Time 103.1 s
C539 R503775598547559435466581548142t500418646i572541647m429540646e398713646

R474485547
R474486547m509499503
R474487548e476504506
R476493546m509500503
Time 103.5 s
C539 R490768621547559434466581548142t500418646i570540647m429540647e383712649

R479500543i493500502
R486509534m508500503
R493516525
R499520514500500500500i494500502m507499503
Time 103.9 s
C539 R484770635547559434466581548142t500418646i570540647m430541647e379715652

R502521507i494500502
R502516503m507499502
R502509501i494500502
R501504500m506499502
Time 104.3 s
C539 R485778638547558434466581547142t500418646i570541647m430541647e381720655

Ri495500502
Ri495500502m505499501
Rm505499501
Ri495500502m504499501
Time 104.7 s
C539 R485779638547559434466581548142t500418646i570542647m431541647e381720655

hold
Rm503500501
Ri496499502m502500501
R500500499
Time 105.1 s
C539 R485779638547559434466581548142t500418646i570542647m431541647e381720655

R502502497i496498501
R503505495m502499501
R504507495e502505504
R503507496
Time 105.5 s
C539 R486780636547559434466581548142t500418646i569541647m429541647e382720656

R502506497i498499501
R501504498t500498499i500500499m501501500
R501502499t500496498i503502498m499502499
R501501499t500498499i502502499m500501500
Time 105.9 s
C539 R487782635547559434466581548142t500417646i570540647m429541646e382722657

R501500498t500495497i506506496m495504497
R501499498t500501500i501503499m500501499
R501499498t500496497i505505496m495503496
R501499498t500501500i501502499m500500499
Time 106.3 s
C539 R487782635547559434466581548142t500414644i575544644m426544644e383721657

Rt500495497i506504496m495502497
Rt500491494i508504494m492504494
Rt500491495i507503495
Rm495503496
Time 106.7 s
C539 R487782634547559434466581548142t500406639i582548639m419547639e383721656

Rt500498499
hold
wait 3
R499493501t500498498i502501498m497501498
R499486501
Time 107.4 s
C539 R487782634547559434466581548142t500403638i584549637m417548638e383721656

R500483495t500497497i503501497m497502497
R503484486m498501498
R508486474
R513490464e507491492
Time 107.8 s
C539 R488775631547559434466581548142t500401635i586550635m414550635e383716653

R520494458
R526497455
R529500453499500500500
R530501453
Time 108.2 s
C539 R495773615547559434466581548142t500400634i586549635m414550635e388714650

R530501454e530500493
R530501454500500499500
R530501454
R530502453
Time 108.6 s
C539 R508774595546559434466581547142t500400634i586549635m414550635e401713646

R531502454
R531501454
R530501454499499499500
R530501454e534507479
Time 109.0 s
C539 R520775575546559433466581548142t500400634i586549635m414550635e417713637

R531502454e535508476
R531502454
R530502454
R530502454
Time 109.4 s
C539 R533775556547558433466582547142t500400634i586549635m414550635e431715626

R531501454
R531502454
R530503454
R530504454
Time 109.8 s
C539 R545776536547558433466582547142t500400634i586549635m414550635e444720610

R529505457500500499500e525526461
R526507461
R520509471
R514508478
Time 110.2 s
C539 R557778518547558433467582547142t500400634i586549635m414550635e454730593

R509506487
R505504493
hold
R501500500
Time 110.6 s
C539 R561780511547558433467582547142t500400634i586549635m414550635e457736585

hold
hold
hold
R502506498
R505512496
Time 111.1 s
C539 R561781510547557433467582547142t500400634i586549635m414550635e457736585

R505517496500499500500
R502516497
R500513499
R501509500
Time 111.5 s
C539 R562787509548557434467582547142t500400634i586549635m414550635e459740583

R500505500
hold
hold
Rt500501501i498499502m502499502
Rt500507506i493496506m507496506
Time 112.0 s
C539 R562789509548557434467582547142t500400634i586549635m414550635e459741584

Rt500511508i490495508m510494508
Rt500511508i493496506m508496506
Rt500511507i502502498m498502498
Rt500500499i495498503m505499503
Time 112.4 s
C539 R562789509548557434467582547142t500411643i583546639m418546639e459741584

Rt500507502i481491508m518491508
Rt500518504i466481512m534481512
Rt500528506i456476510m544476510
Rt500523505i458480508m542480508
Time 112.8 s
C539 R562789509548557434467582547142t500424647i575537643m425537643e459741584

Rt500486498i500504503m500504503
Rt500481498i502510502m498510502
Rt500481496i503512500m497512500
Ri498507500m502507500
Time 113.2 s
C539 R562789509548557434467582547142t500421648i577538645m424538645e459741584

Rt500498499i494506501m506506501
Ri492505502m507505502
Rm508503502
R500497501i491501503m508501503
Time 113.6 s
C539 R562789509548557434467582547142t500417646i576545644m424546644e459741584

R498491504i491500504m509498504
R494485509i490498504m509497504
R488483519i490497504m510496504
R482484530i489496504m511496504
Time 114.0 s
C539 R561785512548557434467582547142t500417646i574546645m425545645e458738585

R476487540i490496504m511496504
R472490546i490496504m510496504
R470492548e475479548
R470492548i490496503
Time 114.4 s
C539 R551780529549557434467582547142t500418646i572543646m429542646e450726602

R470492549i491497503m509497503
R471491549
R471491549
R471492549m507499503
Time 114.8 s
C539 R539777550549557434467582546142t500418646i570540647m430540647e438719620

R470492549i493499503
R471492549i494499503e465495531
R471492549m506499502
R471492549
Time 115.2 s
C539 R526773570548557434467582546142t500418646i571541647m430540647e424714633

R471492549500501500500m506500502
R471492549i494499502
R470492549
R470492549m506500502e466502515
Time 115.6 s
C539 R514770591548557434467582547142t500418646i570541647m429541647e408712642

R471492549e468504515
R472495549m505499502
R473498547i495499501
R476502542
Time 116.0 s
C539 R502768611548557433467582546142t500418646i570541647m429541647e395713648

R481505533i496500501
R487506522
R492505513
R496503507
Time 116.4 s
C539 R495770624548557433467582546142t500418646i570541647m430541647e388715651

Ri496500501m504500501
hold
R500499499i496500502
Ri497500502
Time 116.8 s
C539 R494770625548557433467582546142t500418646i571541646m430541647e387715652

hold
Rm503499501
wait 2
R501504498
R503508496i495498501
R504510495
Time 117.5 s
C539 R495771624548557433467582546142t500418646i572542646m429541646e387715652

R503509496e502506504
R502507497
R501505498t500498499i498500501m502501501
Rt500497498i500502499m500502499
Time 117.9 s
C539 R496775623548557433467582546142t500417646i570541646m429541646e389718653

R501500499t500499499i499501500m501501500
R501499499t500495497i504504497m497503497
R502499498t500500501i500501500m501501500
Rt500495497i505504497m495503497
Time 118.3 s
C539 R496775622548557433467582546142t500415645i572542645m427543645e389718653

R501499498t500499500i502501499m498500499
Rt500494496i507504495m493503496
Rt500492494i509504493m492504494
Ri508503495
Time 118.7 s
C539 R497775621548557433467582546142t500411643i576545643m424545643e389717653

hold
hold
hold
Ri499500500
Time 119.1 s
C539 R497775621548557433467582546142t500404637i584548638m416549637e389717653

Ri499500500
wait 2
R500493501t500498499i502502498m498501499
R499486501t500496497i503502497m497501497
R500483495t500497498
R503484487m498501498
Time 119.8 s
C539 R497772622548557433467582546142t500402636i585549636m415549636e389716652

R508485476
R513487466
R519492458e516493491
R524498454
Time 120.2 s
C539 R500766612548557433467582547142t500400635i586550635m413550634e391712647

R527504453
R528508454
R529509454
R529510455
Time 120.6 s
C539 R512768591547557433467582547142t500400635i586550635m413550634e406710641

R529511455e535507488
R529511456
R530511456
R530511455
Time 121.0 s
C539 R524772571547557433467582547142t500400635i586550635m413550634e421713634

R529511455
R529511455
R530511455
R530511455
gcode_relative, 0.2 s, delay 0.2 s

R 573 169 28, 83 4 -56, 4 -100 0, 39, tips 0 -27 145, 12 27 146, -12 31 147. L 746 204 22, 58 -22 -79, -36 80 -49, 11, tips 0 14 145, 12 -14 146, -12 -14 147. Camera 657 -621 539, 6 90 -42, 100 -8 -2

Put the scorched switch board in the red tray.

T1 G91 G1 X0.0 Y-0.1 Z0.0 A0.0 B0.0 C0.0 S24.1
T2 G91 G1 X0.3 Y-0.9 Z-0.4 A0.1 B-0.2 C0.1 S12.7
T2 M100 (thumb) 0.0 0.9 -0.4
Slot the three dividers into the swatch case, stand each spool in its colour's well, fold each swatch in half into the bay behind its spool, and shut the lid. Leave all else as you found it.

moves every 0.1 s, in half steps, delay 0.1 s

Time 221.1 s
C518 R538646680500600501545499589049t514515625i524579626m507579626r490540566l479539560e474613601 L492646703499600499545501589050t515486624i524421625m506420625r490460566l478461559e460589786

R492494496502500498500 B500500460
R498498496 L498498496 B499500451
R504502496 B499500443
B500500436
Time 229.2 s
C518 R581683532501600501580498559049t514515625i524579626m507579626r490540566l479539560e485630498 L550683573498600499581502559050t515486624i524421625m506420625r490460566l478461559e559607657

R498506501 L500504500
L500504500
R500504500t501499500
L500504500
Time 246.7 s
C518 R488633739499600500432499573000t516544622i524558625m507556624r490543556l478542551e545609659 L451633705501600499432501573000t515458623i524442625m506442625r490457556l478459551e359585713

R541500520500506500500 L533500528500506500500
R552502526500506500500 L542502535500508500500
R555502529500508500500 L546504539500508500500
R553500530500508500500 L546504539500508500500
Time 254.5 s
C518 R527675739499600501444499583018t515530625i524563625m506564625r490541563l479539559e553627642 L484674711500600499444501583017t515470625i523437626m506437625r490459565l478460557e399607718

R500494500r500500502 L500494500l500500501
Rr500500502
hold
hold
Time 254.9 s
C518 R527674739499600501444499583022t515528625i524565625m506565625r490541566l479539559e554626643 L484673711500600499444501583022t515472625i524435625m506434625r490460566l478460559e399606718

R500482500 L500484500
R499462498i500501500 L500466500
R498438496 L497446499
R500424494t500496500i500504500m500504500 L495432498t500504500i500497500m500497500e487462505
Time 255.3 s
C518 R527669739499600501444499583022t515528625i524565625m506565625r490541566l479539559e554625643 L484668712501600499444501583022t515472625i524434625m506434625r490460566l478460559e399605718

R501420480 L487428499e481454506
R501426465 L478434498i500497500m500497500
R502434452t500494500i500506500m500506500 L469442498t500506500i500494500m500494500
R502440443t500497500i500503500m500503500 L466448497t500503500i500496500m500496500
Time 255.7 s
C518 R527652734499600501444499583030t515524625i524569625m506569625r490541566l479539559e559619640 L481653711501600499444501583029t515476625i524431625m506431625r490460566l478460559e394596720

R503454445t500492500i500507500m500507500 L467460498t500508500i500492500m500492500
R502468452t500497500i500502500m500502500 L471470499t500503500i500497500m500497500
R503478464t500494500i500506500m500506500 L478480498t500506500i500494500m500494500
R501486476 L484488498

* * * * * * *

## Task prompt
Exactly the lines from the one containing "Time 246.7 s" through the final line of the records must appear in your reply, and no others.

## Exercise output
Time 246.7 s
C518 R488633739499600500432499573000t516544622i524558625m507556624r490543556l478542551e545609659 L451633705501600499432501573000t515458623i524442625m506442625r490457556l478459551e359585713

R541500520500506500500 L533500528500506500500
R552502526500506500500 L542502535500508500500
R555502529500508500500 L546504539500508500500
R553500530500508500500 L546504539500508500500
Time 254.5 s
C518 R527675739499600501444499583018t515530625i524563625m506564625r490541563l479539559e553627642 L484674711500600499444501583017t515470625i523437626m506437625r490459565l478460557e399607718

R500494500r500500502 L500494500l500500501
Rr500500502
hold
hold
Time 254.9 s
C518 R527674739499600501444499583022t515528625i524565625m506565625r490541566l479539559e554626643 L484673711500600499444501583022t515472625i524435625m506434625r490460566l478460559e399606718

R500482500 L500484500
R499462498i500501500 L500466500
R498438496 L497446499
R500424494t500496500i500504500m500504500 L495432498t500504500i500497500m500497500e487462505
Time 255.3 s
C518 R527669739499600501444499583022t515528625i524565625m506565625r490541566l479539559e554625643 L484668712501600499444501583022t515472625i524434625m506434625r490460566l478460559e399605718

R501420480 L487428499e481454506
R501426465 L478434498i500497500m500497500
R502434452t500494500i500506500m500506500 L469442498t500506500i500494500m500494500
R502440443t500497500i500503500m500503500 L466448497t500503500i500496500m500496500
Time 255.7 s
C518 R527652734499600501444499583030t515524625i524569625m506569625r490541566l479539559e559619640 L481653711501600499444501583029t515476625i524431625m506431625r490460566l478460559e394596720

R503454445t500492500i500507500m500507500 L467460498t500508500i500492500m500492500
R502468452t500497500i500502500m500502500 L471470499t500503500i500497500m500497500
R503478464t500494500i500506500m500506500 L478480498t500506500i500494500m500494500
R501486476 L484488498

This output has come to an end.